Размер шрифта
-
+

Труды по россиеведению. Выпуск 5 - стр. 94

Вот как, к примеру, в 2005 г. толковал «философию Путина» (в некоторой степени выдавая желаемое за действительное) бывший главный редактор «Независимой газеты» Виталий Третьяков: «Свою политическую философию Владимир Путин сформулировал на шестом году президентства. Произошло ли это случайно, под влиянием ли накопленного опыта и соответствующих раздумий, или так было задумано еще при приходе к власти, не столь важно. Важно, что эта философия оглашена в 2005 году. Важно, что теперь она имеется… Генеральная метафизическая основа политической философии Путина следующая: Россия была, есть и будет крупнейшей европейской нацией. Демократическая традиция есть не нечто привнесенное в Россию откуда-либо, а естественным путем и в определенный исторический момент возникшая в ней самой ценность, равно значимая в российском общественном сознании еще двум ценностям – свободе (в том числе и независимости, суверенности русской нации и русского государства) и справедливости…»106.

Эти рассуждения довольно забавно выглядели уже лет через пять. Правда, Третьяков внес тогда в свою интерпретацию некоторые поправки: «Механическое следование внешне демократическим процедурам, с одной стороны, позволит не народу, а лишь бюрократии укрепить свои позиции в государстве и обществе, а с другой стороны – опять хаотизирует недостаточно сбалансированную общественную жизнь и спровоцирует бюрократию как хранительницу государства на государственный переворот, ликвидирующий достигнутый уровень свободы»107. По существу, здесь указано на опасность следования «внешне демократическим процедурам» (т.е. на опасность для России демократии): они, якобы, «хаотизируют недостаточно сбалансированную общественную жизнь». Такого рода толкования фактически оправдывали меры президентской Администрации: к тому времени в законодательство о выборах были внесены изменения, выгодные партии власти, отменили губернаторские выборы, устанавливался контроль за политическим контентом крупнейших телеканалов. В результате этих действий была свернута политическая конкуренция, а первое лицо оказалось вне контроля и критики. Устранили то, что, по мнению приверженцев нового режима, «хаотизировало» политическое поле – реальную конкуренцию.

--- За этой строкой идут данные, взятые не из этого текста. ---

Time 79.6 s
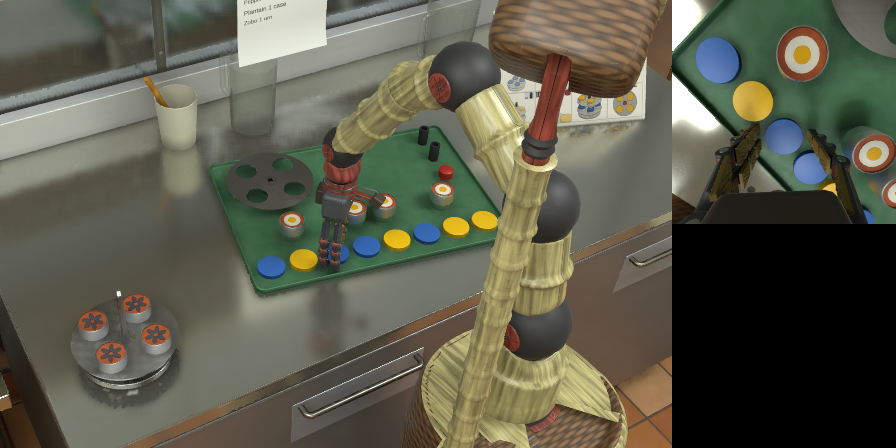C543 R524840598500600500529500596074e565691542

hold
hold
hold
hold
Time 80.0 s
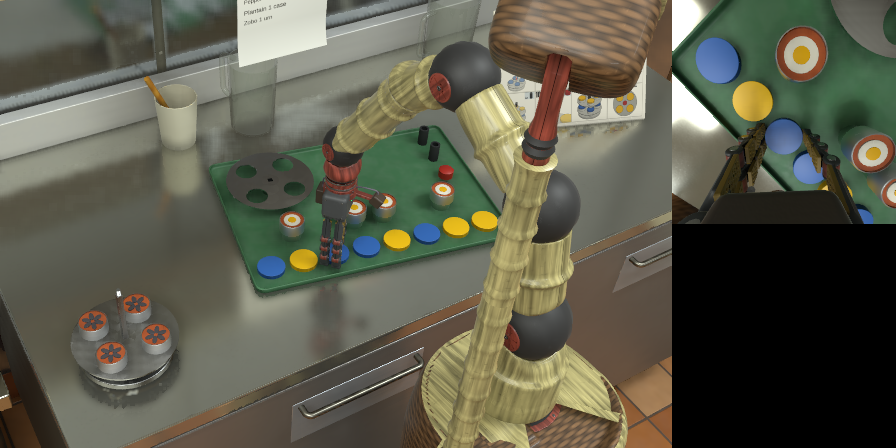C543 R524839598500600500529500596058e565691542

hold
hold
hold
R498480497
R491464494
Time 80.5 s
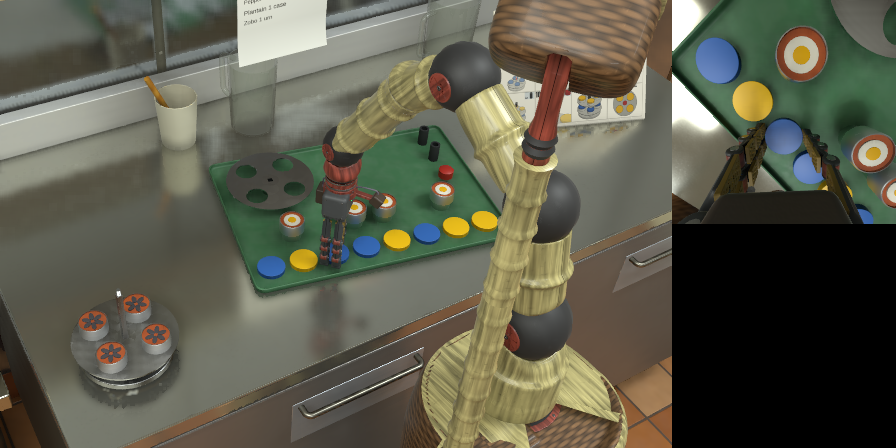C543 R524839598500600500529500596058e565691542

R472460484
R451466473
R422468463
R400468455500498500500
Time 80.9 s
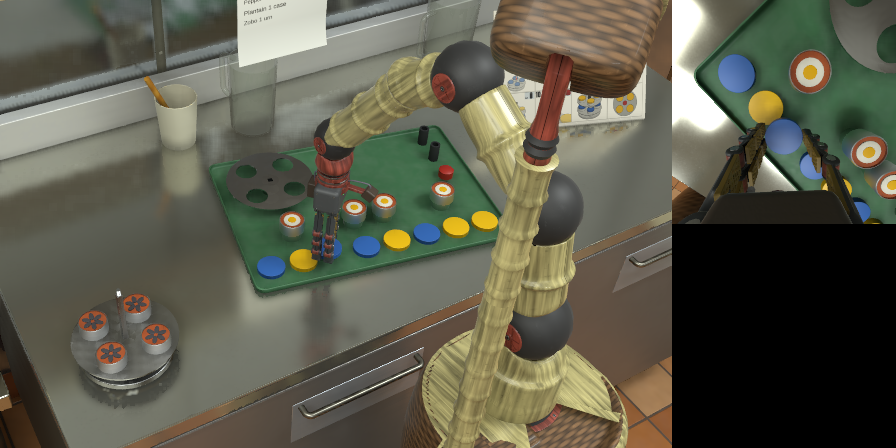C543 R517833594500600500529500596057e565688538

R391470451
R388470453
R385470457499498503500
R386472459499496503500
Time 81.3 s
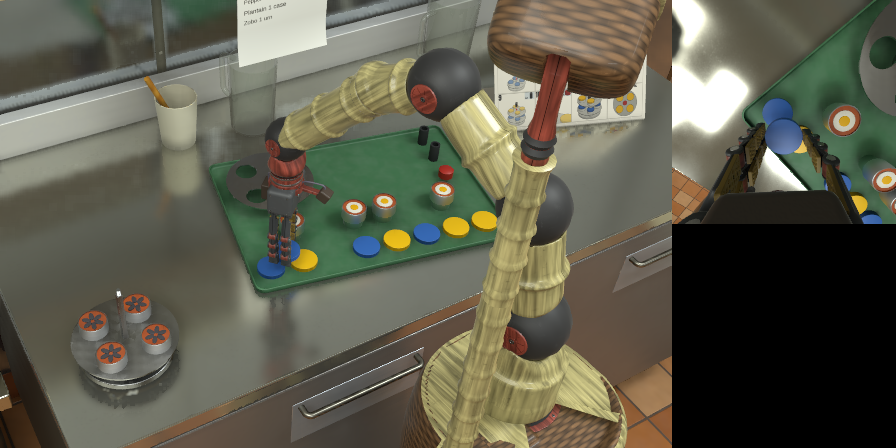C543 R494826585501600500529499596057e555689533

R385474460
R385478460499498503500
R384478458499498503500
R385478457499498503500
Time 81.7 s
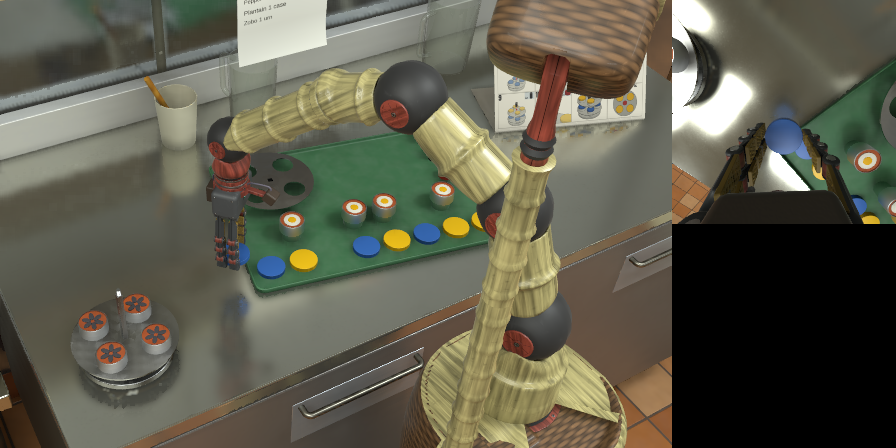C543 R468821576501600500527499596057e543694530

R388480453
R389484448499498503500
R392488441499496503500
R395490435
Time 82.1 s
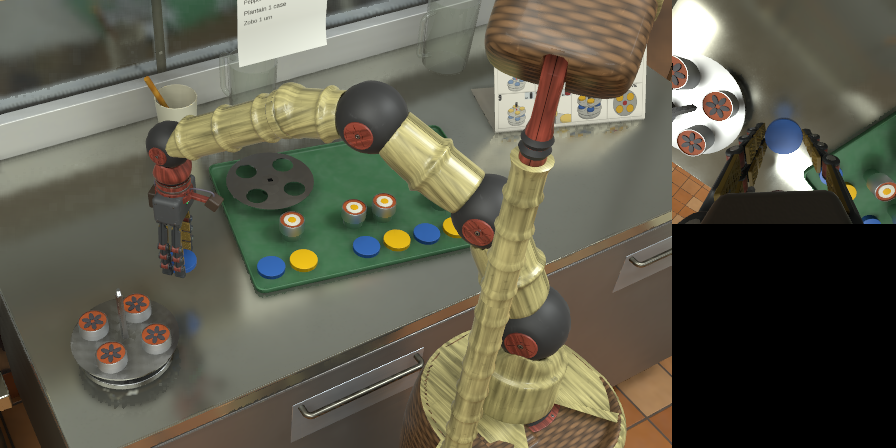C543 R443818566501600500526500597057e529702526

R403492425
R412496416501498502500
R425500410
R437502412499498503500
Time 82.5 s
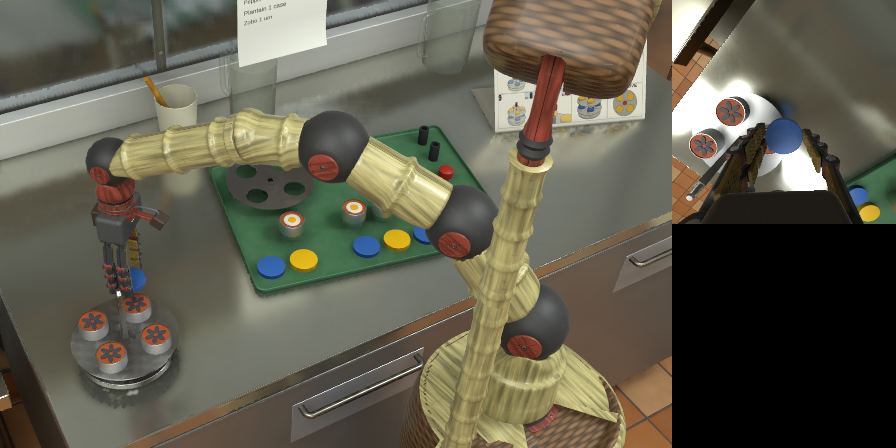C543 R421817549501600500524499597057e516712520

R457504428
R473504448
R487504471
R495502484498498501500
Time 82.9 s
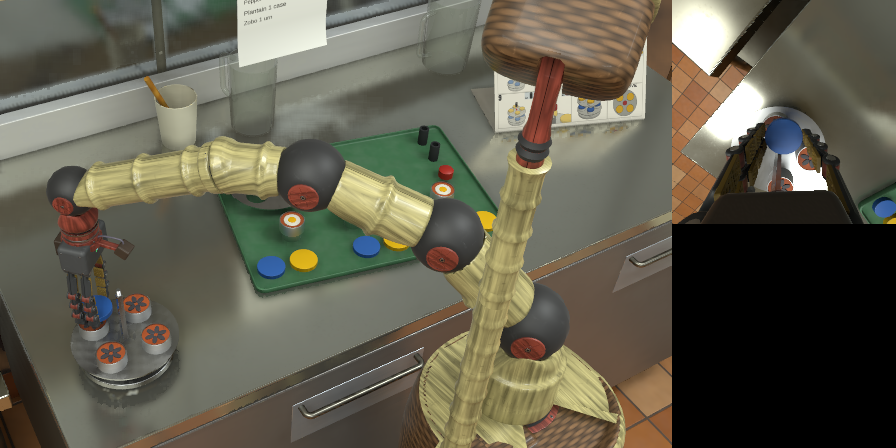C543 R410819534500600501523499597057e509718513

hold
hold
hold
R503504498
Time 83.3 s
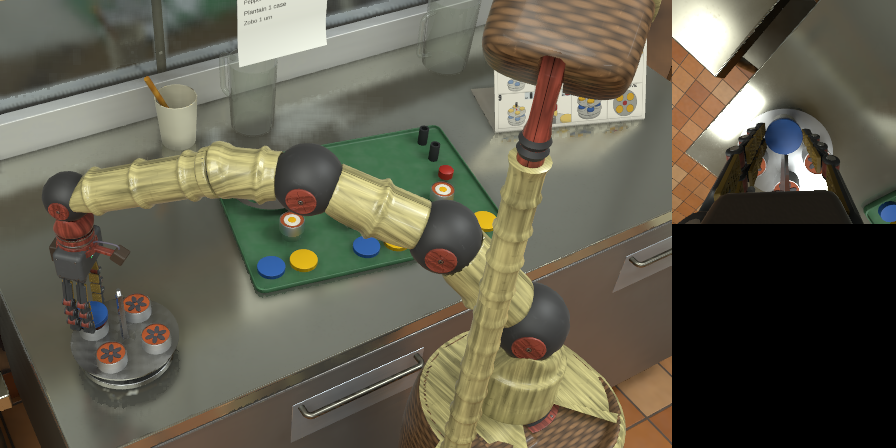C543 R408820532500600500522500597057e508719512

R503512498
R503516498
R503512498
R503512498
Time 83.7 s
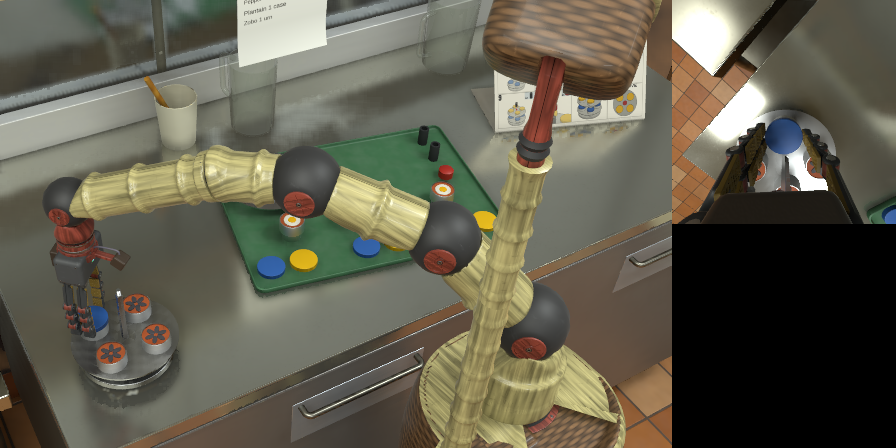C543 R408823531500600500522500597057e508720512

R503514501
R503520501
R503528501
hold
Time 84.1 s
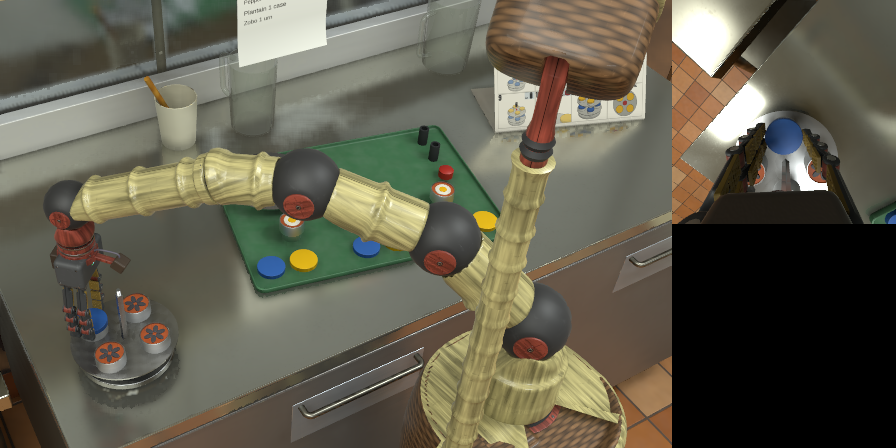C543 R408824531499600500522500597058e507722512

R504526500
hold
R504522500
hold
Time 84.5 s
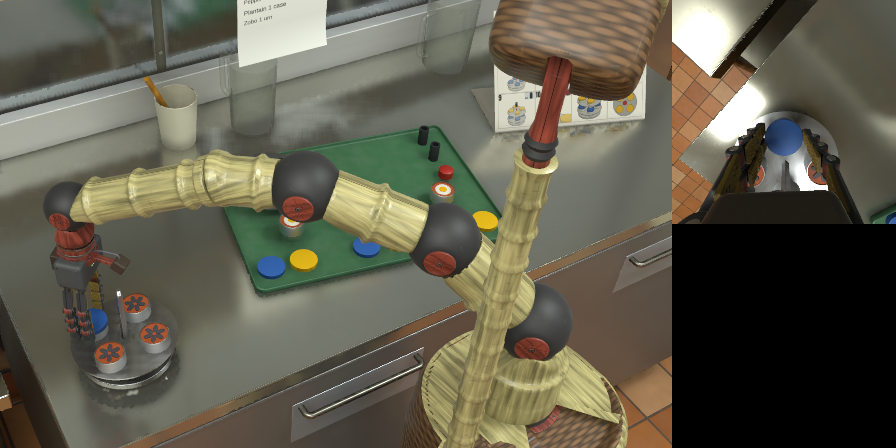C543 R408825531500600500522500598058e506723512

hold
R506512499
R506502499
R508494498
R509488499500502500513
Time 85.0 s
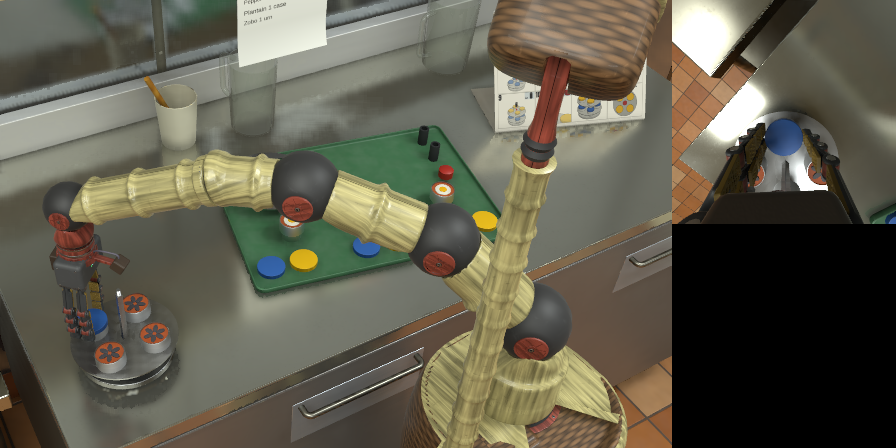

Еще через несколько лет для иллюзии сохранения в России «демократической традиции» почти не осталось места. Аргументация защитников политического режима свелась к тому, что он создает благоприятные условия для развития экономики, обеспечивая общественную стабильность. Благоприятный климат «нулевых» годов по-прежнему противопоставлялся хаосу «девяностых». Провозглашалось, что борьбой с злоупотреблениями власти, коррупцией, произволом эффективнее любых оппозиций занимается президент. Получалось, что именно авторитарное государство (адепты предпочитали именовать его «консолидированным») пригодно для экономической модернизации. «Есть… концепция… которая считает консолидированное государство инструментом переходного периода, инструментом модернизации. Некоторые называют это авторитарной модернизацией… Президент больше любой оппозиции делает для борьбы с коррупцией, отсталостью, для развития политической системы… Систему надо адаптировать к меняющемуся, усложняющемуся обществу. Но это не значит, что мы должны от системы отказываться. Ее надо сохранять. И не впускать то, что может ее разрушить… Девяностые годы показали: само по себе расщепление общества не рождает позитивную энергию. Да, некоторую энергию высвобождает, но на что она расходуется и куда это приводит?»